One might say, pragmatically, that in still or nearly still waters, feeding trout cruise; and that in streams and rivers they tend to take a feeding lane and watch a panel of moving water overhead, elevating to eat when something passes; and that the repeated rises of a holding trout in a stream are as unlike the disparate rises of my beaver pond as they are unlike the deep glintings of nymphing trout. But the fact is, these episodes are remembered as complete dramatic entities, whose real function, finally, is to be savored. It is fine, of course, to escalate them toward further successes. But in the end, angling has nothing whatsoever to do with success.

Nevertheless, by the time the aforementioned nymphing trout had been met and dealt with, I had come to think of myself as a pretty smart fisherman. I had a six-cylinder black Ford, a mahogany tackle box, two split-cane rods, and Adamses in eight sizes. I had cheap, clean lodgings within quick reach of the Pigeon, Black, and Sturgeon rivers, where I ate decently prepared food with the owner, one or two other fishermen, and perhaps a young salesman with a line of practical shoes and a Ford like mine.

From here, I’d pick a stretch of the Pigeon or the Black for the early fishing, wade the oxbow between the railroad bridges on the Sturgeon in the afternoon. Then, in the evening, I’d head for a wooden bridge over the Sturgeon near Wolverine.
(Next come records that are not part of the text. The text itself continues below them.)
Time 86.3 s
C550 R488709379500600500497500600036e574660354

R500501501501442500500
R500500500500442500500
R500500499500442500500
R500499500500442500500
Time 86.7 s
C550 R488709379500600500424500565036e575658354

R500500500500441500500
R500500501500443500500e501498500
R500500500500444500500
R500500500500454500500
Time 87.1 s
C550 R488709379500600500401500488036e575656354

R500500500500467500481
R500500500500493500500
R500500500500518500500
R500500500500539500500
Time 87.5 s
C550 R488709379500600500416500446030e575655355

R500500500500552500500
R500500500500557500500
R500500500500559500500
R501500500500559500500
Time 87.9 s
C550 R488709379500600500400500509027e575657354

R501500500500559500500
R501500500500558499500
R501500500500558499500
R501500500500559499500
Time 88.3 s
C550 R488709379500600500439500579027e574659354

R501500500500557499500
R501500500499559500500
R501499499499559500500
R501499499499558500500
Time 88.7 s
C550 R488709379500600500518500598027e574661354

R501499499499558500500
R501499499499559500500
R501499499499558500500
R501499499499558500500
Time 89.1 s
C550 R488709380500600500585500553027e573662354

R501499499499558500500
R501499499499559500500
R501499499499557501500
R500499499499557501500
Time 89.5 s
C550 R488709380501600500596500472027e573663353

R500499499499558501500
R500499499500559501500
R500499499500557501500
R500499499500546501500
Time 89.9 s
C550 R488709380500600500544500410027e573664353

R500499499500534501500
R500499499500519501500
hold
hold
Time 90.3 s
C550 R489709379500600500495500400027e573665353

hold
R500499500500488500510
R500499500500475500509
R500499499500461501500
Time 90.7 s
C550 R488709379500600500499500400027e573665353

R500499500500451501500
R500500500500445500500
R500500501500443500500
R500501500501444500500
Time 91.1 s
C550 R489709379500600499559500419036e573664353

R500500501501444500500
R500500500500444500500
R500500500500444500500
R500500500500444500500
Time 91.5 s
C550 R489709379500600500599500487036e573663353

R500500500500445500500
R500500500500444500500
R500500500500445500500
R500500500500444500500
Below the bridge was a large pool deeply surrounded by brush and inhabited by nearly nocturnal brown trout. A sandy bottom shelved off into the undercut banks and it was a rarity to find a feeding fish here in the daytime. But shortly after dinnertime in the summer, when the hatches seemed to come, the trout would venture out into the open pool and feed with greater boldness.

I stood on the bridge and rigged my rod with a relatively short, heavy leader. The fish were not leader-shy this late. I tied on a fly known locally as a “caddis,” though it was anything but an actual caddis. This was a huge, four-winged fly with a crosshatched deerhair body. Lying in your open hand, it covered the palm, and when cast, its wings made a turbulent noise like the sound of a bat passing your ear.

The trout liked it real well. What I appreciated was that I could fish from this wooden bridge in the black of night without fear of falling in a hole, filling my waders, and passing on. I’d cast that big baby until two or three in the morning, guessing at the rate at which I should retrieve to keep up with the fly backing down on the current toward me. I had to strike by sound every rise I heard. Five out of six rises I struck would just snatch the fly and line into a heap at my feet. But that one out of six would be solid to a trout, and some of those trout were big by my small-stream standards.

Finally, something would end the fishing — an especially baleful frog in the swamp, a screech owl or a train a couple of miles away — and I’d reel up for the evening. I’d take my trout and lay them out in the headlights of the Ford and think how sweet it was. Then I’d clean them with my pocketknife, slitting them to the vent, separating the gills at the point of jaw and shucking those fastidious entrails. I’d run out the black blood along the spine with my thumbnail so it wouldn’t change their flavor, restack them in the creel, and head back to my lodgings.

THE FIRST TIME I met my wife’s grandfather I was twenty and a full-blown trout snob. Pomp, as he was called, was a gifted bait fisherman, and he took the position that I fly-fished because I didn’t want to get worms on my hands.